19 mai 2022

Mini-capteur électrochimique

Mini-capteur

“Mini-capteur électrochimique”

Contact: Tjarda Roberts

Miniature electrochemical gas sensors are a new low-cost, low-power and highly portable method to quantify pollution in the atmosphere. These tiny sensors (cm-sized, see photo) originate from industry where they are used in e.g. alarm systems for toxic gas release. Working alongside sensor technology company Alphasense Ltd, we have developed new methods to apply these sensors more quantitatively to measure the abundance of different gases in the atmosphere.

Volcanoes are a perfect example of a strong gas emission source that cannot easily be reached using traditional instruments that are too heavy and too high-power, and that can only be partially characterised by remote sensing techniques or time-averaged gas-sampling followed by laboratory analysis. For this reason there is a growing interest in deploying portable instruments containing miniature gas sensors (called Multi-Gas or electronic nose) to characterise the emission composition.

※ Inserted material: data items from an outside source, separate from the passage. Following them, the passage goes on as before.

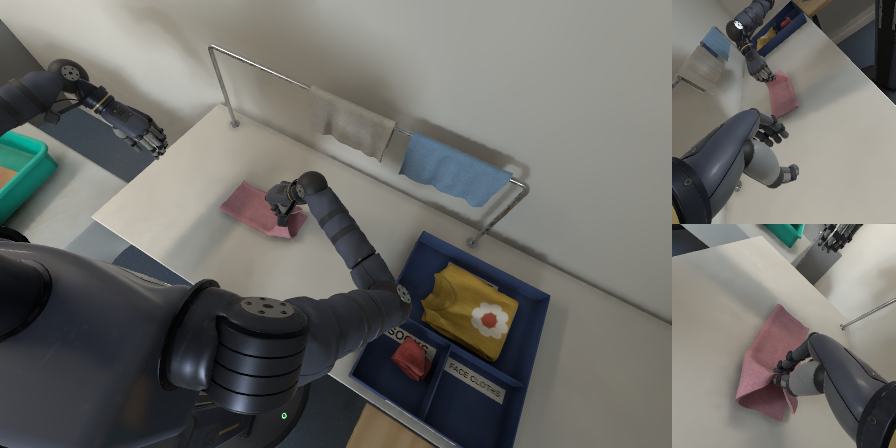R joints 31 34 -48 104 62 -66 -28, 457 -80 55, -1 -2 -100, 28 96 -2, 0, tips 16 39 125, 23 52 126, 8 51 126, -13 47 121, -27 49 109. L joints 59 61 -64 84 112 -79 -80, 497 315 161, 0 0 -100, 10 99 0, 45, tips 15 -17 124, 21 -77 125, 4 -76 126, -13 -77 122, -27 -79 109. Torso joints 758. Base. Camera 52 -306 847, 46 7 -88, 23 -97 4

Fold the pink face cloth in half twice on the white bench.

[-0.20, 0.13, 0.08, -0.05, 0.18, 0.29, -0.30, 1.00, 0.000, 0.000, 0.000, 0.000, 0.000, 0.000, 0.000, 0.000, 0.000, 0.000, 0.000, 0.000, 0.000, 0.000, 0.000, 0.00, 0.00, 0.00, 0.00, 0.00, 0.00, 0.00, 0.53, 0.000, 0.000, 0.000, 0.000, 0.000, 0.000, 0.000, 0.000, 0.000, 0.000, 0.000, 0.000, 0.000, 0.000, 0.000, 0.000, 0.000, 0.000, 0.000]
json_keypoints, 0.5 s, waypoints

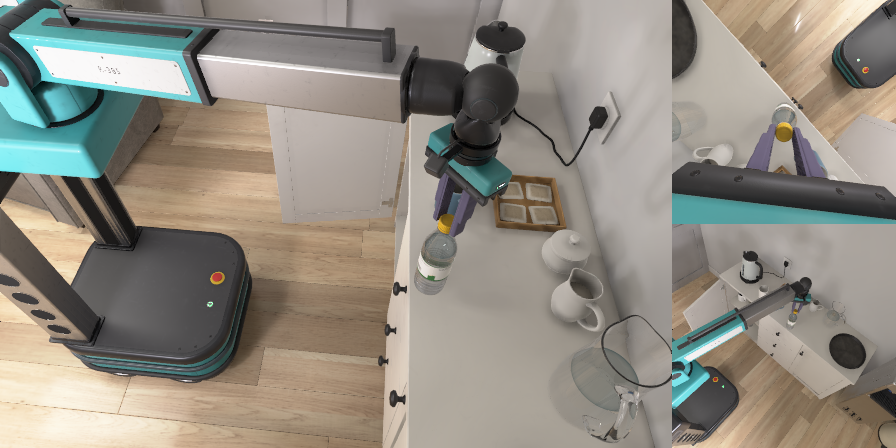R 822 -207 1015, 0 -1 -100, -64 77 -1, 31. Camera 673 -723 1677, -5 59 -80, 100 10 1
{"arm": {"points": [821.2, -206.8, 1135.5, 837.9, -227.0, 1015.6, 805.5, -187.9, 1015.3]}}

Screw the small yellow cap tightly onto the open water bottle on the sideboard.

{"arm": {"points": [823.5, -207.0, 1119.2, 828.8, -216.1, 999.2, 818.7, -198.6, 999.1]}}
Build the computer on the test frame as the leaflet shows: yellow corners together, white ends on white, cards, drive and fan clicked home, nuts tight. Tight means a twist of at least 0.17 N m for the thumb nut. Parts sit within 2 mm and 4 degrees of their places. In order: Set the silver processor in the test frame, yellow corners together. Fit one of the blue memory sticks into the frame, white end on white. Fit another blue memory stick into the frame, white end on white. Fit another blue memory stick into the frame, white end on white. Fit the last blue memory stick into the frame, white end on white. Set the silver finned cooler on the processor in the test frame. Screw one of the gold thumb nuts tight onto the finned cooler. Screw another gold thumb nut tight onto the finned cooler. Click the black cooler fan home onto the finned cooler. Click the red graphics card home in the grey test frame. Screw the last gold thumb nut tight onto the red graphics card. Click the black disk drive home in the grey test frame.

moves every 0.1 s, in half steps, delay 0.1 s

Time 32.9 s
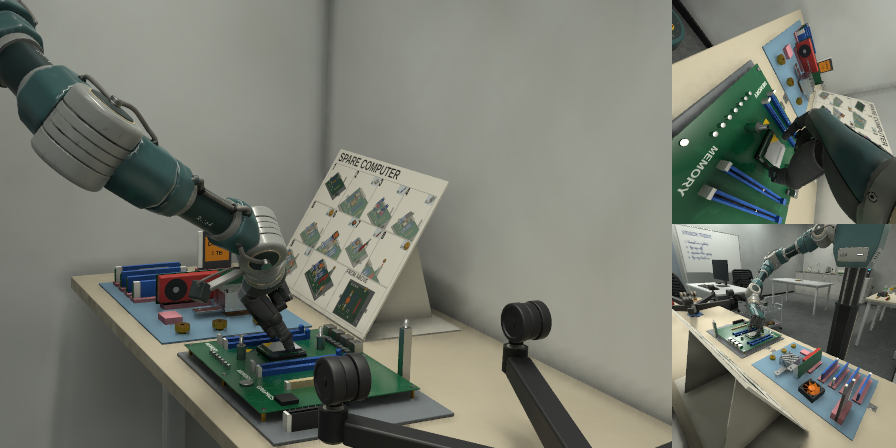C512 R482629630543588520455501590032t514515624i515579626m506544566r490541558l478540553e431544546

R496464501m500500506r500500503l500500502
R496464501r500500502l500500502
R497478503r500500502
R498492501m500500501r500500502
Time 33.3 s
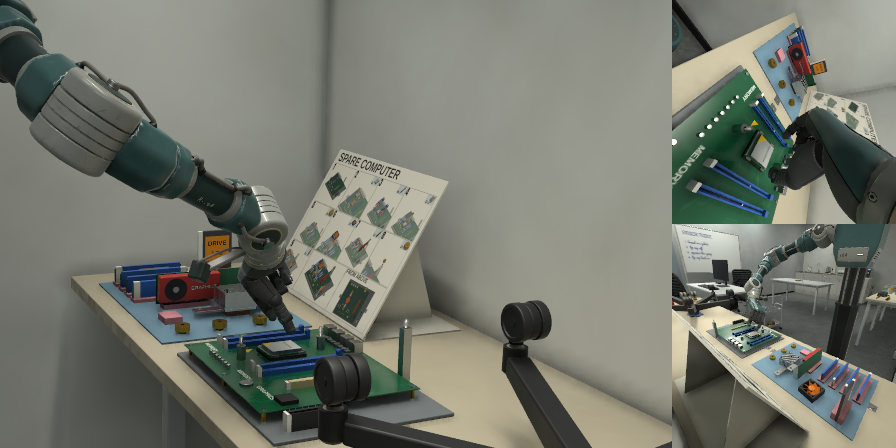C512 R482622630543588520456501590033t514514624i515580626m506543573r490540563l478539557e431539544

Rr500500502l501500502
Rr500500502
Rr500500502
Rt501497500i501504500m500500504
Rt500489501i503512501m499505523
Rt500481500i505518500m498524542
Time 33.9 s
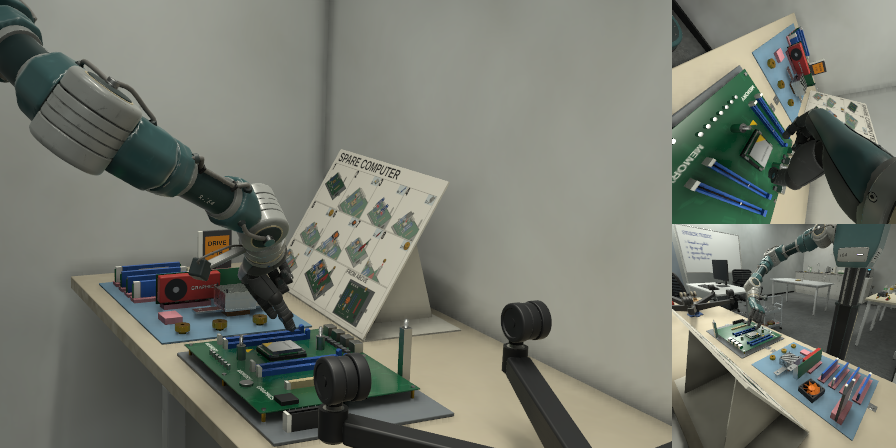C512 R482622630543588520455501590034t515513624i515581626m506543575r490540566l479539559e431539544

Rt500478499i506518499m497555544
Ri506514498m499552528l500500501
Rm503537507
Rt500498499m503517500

Our miniature gas sensor research has (i) widened the range of volcanic gases that can be detected by Multi-Gas (to include SO2, H2S, CO, H2, HCl) and (ii) developed new data analysis methods to improve measurement accuracy. Specifically we show the need for algorithms that account for transient sensor response in order to avoid measurement error and bias. The observed gas ratios (e.g. H2S/SO2, HCl/SO2) are interpreted in terms of subsurface processes (magma state), and combined with remote sensing of SO2 gas flux to yield overall fluxes to the atmosphere. Science aims in volcanology include to continuously measure emissions from a range of volcanoes to interpret composition changes in terms of degassing processes (towards improved prediction of volcano eruption hazards). An important atmospheric science goal is to trace compositional changes as the plume disperses in order to evaluate and improve models of the plume chemistry to better assess the downwind plume impacts on atmospheric composition, climate, ecosystems.

Our ongoing research aims to further characterise the sensors and to include deployments on balloon and drone platforms for plume spatial mapping, applied at volcanoes and other pollution sources. We also active in public outreach, using the sensors with students during schools visits.

References:

Roberts T. J., Saffell J. R., Dawson D. H., Oppenheimer C., Lurton T., Electrochemical sensors applied to pollution monitoring: measurement error and gas ratio bias – a volcano plume case study, Journal of Volcanology and Geothermal Research, 281, 85–96, DOI:10.1016/j.jvolgeores.2014.02.023, 2014c.

Roberts T.J., Braban C., Oppenheimer C., Martin R.S., Saffell J.R., Dawson D., Freshwater R.A., Griffiths, P.T., Jones R.L., ‘Electrochemical Sensing of Volcanic Plumes’, Chemical Geology, 332-333, 74–91, 2012.